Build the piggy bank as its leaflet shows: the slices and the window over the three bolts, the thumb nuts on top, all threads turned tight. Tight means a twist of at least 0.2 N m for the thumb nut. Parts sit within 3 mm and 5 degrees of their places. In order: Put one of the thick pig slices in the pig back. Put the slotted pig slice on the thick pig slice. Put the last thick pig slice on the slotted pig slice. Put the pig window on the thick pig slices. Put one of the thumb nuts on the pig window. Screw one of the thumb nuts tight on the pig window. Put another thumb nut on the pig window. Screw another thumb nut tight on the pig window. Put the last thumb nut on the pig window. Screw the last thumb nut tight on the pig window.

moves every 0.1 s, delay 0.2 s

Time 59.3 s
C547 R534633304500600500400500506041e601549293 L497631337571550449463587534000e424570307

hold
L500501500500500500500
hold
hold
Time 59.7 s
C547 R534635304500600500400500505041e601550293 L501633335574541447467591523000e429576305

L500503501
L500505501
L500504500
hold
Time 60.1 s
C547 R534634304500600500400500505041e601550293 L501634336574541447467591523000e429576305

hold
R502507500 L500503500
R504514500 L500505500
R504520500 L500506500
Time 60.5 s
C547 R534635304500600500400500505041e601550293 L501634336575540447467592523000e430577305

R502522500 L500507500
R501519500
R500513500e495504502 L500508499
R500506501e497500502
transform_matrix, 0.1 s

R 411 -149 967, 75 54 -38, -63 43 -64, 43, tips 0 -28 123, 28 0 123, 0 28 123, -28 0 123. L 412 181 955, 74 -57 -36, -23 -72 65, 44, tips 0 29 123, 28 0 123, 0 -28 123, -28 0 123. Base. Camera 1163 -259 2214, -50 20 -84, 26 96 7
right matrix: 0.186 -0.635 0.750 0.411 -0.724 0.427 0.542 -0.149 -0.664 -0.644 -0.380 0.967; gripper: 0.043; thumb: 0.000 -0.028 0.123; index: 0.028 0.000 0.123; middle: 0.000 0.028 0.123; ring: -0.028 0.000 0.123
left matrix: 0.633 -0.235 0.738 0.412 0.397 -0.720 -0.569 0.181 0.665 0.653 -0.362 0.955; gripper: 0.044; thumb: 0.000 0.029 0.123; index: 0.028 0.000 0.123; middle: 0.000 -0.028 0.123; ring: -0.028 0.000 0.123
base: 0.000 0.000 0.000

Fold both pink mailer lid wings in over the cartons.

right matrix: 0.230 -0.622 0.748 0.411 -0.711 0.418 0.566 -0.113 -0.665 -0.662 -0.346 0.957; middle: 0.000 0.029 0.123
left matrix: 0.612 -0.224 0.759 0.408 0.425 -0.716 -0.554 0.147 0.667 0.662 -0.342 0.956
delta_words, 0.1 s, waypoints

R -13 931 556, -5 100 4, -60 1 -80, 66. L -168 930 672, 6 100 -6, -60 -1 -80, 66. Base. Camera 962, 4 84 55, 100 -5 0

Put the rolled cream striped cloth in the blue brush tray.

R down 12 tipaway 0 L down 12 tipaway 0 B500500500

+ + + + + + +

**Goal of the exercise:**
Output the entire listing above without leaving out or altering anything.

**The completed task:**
Build the piggy bank as its leaflet shows: the slices and the window over the three bolts, the thumb nuts on top, all threads turned tight. Tight means a twist of at least 0.2 N m for the thumb nut. Parts sit within 3 mm and 5 degrees of their places. In order: Put one of the thick pig slices in the pig back. Put the slotted pig slice on the thick pig slice. Put the last thick pig slice on the slotted pig slice. Put the pig window on the thick pig slices. Put one of the thumb nuts on the pig window. Screw one of the thumb nuts tight on the pig window. Put another thumb nut on the pig window. Screw another thumb nut tight on the pig window. Put the last thumb nut on the pig window. Screw the last thumb nut tight on the pig window.

moves every 0.1 s, delay 0.2 s

Time 59.3 s
C547 R534633304500600500400500506041e601549293 L497631337571550449463587534000e424570307

hold
L500501500500500500500
hold
hold
Time 59.7 s
C547 R534635304500600500400500505041e601550293 L501633335574541447467591523000e429576305

L500503501
L500505501
L500504500
hold
Time 60.1 s
C547 R534634304500600500400500505041e601550293 L501634336574541447467591523000e429576305

hold
R502507500 L500503500
R504514500 L500505500
R504520500 L500506500
Time 60.5 s
C547 R534635304500600500400500505041e601550293 L501634336575540447467592523000e430577305

R502522500 L500507500
R501519500
R500513500e495504502 L500508499
R500506501e497500502
transform_matrix, 0.1 s

R 411 -149 967, 75 54 -38, -63 43 -64, 43, tips 0 -28 123, 28 0 123, 0 28 123, -28 0 123. L 412 181 955, 74 -57 -36, -23 -72 65, 44, tips 0 29 123, 28 0 123, 0 -28 123, -28 0 123. Base. Camera 1163 -259 2214, -50 20 -84, 26 96 7
right matrix: 0.186 -0.635 0.750 0.411 -0.724 0.427 0.542 -0.149 -0.664 -0.644 -0.380 0.967; gripper: 0.043; thumb: 0.000 -0.028 0.123; index: 0.028 0.000 0.123; middle: 0.000 0.028 0.123; ring: -0.028 0.000 0.123
left matrix: 0.633 -0.235 0.738 0.412 0.397 -0.720 -0.569 0.181 0.665 0.653 -0.362 0.955; gripper: 0.044; thumb: 0.000 0.029 0.123; index: 0.028 0.000 0.123; middle: 0.000 -0.028 0.123; ring: -0.028 0.000 0.123
base: 0.000 0.000 0.000

Fold both pink mailer lid wings in over the cartons.

right matrix: 0.230 -0.622 0.748 0.411 -0.711 0.418 0.566 -0.113 -0.665 -0.662 -0.346 0.957; middle: 0.000 0.029 0.123
left matrix: 0.612 -0.224 0.759 0.408 0.425 -0.716 -0.554 0.147 0.667 0.662 -0.342 0.956
delta_words, 0.1 s, waypoints

R -13 931 556, -5 100 4, -60 1 -80, 66. L -168 930 672, 6 100 -6, -60 -1 -80, 66. Base. Camera 962, 4 84 55, 100 -5 0

Put the rolled cream striped cloth in the blue brush tray.

R down 12 tipaway 0 L down 12 tipaway 0 B500500500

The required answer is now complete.